Mathematicians & Astronomers of ancient India

Science and Mathematics were highly developed during the ancient period in India. Ancient Indians contributed immensely to the knowledge in Mathematics as well as various branches of Science

You will be surprised to know that many theories of modern day mathematics were actually known to ancient Indians. However, since ancient Indian mathematicians were not as good in documentation and dissemination as their counterparts in the modern western world, their contributions did not find the place they deserved.

Moreover, the western world ruled over most of the world for a long time, which empowered them to claim superiority in every way, including in the field of knowledge. Let us now take a look at some of these contributions of ancient Indian mathematicians.

Baudhayan

Baudhayan was the first one ever to arrive at several concepts in Mathematics, which were later rediscovered by the western world. The value of pi was first calculated by him. As you know, pi is useful in calculating the area and circumference of a circle. What is known as Pythagoras theorem today is already found in Baudhayan’s Sulva Sutra, which was written several years before the age of Pythagoras.

Aryabhatta

Aryabhatta was a fifth century mathematician, astronomer, astrologer and physicist. He was a pioneer in the field of mathematics. At the age of 23, he wrote Aryabhattiya, which is a summary of mathematics of his time. There are four sections in this scholarly work. In the first section he describes the method of denoting big decimal numbers by alphabets.

In the second section, we find difficult questions from topics of modern day Mathematics such as number theory, geometry, trigonometry and Beejganita (algebra). The remaining two sections are on astronomy. Aryabhatta showed that zero was not a numeral only but also a symbol and a concept.
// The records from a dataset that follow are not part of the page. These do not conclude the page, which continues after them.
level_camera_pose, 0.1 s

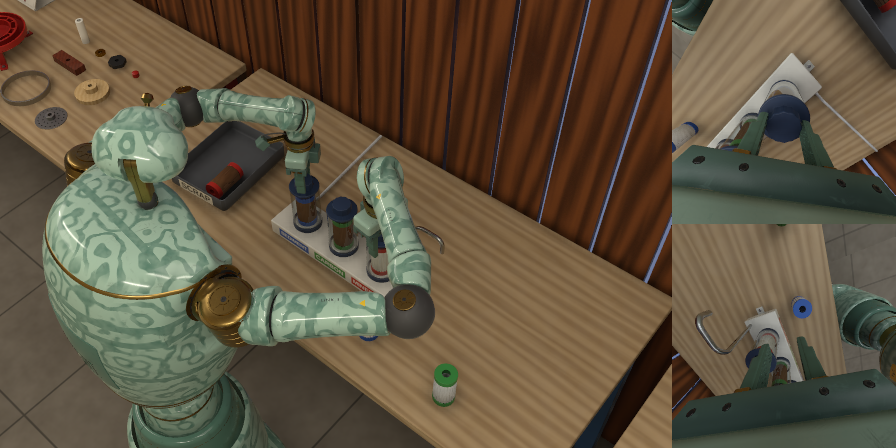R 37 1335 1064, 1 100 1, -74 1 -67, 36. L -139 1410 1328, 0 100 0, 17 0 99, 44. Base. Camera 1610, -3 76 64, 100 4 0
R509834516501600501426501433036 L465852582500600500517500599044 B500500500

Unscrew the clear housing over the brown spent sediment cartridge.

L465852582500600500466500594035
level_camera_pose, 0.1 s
Discovery of zero enabled Aryabhatta to find out the exact distance between the earth and the moon. The discovery of zero also opened up a new dimension of negative numerals. As we have seen, the last two sections of Aryabhattiya were on Astronomy.Evidently, Aryabhatta contributed greatly to the field of science, too, particularly Astronomy. In ancient India, the science of astronomy was well advanced.

It was called Khagolshastra.Khagol was the famous astronomical observatory at Nalanda, where Aryabhatta studied. In fact science of astronomy was highly advanced and our ancestors were proud of it. The aim behind the development of the science of astronomy was the need to have accurate calendars, a better understanding of climate and rainfall patterns for timely sowing and choice of crops, fixing the dates of seasons and festivals, navigation, calculation of time and casting of horoscopes for use in astrology.

Knowledge of astronomy, particularly knowledge of the tides and the stars, was of great importance in trade, because of the requirement of crossing the oceans and deserts during night time. Disregarding the popular view that our planet earth is ‘Achala’ (immovable), Aryabhatta stated his theory that ‘earth is round and rotates on its own axis’ He explained that the appearance of the sun moving from east to west is false by giving examples.

One such example was: When a person travels in a boat, the trees on the shore appear to move in the opposite direction. He also correctly stated that the moon and the planets shined by reflected sunlight. He also gave a scientific explanation for solar and lunar eclipse clarifying that the eclipse were not because of Rahhu and/or Ketu or some other rakshasa (demon,).

Brahmagupta

In 7th century, Brahmgupta took mathematics to heights far beyond others. In his methods of multiplication, he used place value in almost the same way as it is used today. He introduced negative numbers and operations on zero into mathematics. He wrote Brahm Sputa Siddantika through which the Arabs came to know our mathematical system.

Bhaskaracharya

Bhaskaracharya was the leading light of 12th Century. He was born at Bijapur, Karnataka. He is famous for his book Siddanta Shiromani. It is divided into four sections: Lilavati (Arithmetic), Beejaganit (Algebra), Goladhyaya (Sphere) and Grahaganit (mathematics of planets).

Bhaskara introduced Chakrawat Method or the Cyclic Method to solve algebraic equations. This method was rediscovered six centuries later by European mathematicians, who called it inverse cycle. In the nineteenth century, an English man, James Taylor, translated Lilavati and made this great work known to the world.

Mahaviracharya

There is an elaborate description of mathematics in Jain literature (500 B.C -100 B.C). Jain gurus knew how to solve quadratic equations. They have also described fractions, algebraic equations, series, set theory, logarithms and exponents in a very interesting manner.

Jain Guru Mahaviracharya wrote Ganit Sara Sangraha in 850A.D., which is the first textbook on arithmetic in present day form. The current method of solving Least common Multiple (LCM) of given numbers was also described by him. Thus, long before John Napier introduced it to the world, it was already known to Indians.